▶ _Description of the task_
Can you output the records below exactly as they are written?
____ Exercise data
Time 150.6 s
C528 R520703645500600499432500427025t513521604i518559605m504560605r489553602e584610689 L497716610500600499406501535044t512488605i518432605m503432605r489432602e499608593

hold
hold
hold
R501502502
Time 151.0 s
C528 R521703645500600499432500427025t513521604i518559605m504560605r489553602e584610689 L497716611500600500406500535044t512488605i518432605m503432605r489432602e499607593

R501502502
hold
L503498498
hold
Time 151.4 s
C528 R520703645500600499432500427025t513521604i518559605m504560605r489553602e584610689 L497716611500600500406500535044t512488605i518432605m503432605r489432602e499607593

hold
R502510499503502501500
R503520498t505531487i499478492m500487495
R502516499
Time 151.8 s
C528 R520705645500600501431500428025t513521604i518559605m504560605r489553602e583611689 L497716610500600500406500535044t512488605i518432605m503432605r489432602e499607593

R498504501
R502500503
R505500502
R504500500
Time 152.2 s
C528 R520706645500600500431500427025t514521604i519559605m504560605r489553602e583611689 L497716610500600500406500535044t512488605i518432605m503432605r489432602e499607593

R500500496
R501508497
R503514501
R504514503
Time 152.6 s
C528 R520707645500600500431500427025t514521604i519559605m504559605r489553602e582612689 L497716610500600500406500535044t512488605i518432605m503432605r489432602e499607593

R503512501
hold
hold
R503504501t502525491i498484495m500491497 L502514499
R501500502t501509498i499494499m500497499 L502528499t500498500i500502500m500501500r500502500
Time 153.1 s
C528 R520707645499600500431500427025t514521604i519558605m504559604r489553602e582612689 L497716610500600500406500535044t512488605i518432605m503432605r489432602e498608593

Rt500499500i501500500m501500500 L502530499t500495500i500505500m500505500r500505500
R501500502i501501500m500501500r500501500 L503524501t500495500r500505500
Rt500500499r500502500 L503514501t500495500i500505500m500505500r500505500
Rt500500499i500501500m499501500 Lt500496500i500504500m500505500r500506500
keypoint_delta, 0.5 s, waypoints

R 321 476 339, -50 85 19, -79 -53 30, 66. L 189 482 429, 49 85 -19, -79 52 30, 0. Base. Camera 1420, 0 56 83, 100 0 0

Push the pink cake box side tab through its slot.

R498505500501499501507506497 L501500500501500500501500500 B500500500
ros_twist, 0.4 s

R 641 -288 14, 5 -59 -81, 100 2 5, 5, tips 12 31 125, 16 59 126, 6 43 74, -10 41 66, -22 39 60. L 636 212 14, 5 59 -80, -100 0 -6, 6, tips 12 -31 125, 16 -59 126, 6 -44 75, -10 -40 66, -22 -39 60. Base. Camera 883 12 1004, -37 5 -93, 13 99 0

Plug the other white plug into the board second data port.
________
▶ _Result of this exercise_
Time 150.6 s
C528 R520703645500600499432500427025t513521604i518559605m504560605r489553602e584610689 L497716610500600499406501535044t512488605i518432605m503432605r489432602e499608593

hold
hold
hold
R501502502
Time 151.0 s
C528 R521703645500600499432500427025t513521604i518559605m504560605r489553602e584610689 L497716611500600500406500535044t512488605i518432605m503432605r489432602e499607593

R501502502
hold
L503498498
hold
Time 151.4 s
C528 R520703645500600499432500427025t513521604i518559605m504560605r489553602e584610689 L497716611500600500406500535044t512488605i518432605m503432605r489432602e499607593

hold
R502510499503502501500
R503520498t505531487i499478492m500487495
R502516499
Time 151.8 s
C528 R520705645500600501431500428025t513521604i518559605m504560605r489553602e583611689 L497716610500600500406500535044t512488605i518432605m503432605r489432602e499607593

R498504501
R502500503
R505500502
R504500500
Time 152.2 s
C528 R520706645500600500431500427025t514521604i519559605m504560605r489553602e583611689 L497716610500600500406500535044t512488605i518432605m503432605r489432602e499607593

R500500496
R501508497
R503514501
R504514503
Time 152.6 s
C528 R520707645500600500431500427025t514521604i519559605m504559605r489553602e582612689 L497716610500600500406500535044t512488605i518432605m503432605r489432602e499607593

R503512501
hold
hold
R503504501t502525491i498484495m500491497 L502514499
R501500502t501509498i499494499m500497499 L502528499t500498500i500502500m500501500r500502500
Time 153.1 s
C528 R520707645499600500431500427025t514521604i519558605m504559604r489553602e582612689 L497716610500600500406500535044t512488605i518432605m503432605r489432602e498608593

Rt500499500i501500500m501500500 L502530499t500495500i500505500m500505500r500505500
R501500502i501501500m500501500r500501500 L503524501t500495500r500505500
Rt500500499r500502500 L503514501t500495500i500505500m500505500r500505500
Rt500500499i500501500m499501500 Lt500496500i500504500m500505500r500506500
keypoint_delta, 0.5 s, waypoints

R 321 476 339, -50 85 19, -79 -53 30, 66. L 189 482 429, 49 85 -19, -79 52 30, 0. Base. Camera 1420, 0 56 83, 100 0 0

Push the pink cake box side tab through its slot.

R498505500501499501507506497 L501500500501500500501500500 B500500500
ros_twist, 0.4 s

R 641 -288 14, 5 -59 -81, 100 2 5, 5, tips 12 31 125, 16 59 126, 6 43 74, -10 41 66, -22 39 60. L 636 212 14, 5 59 -80, -100 0 -6, 6, tips 12 -31 125, 16 -59 126, 6 -44 75, -10 -40 66, -22 -39 60. Base. Camera 883 12 1004, -37 5 -93, 13 99 0

Plug the other white plug into the board second data port.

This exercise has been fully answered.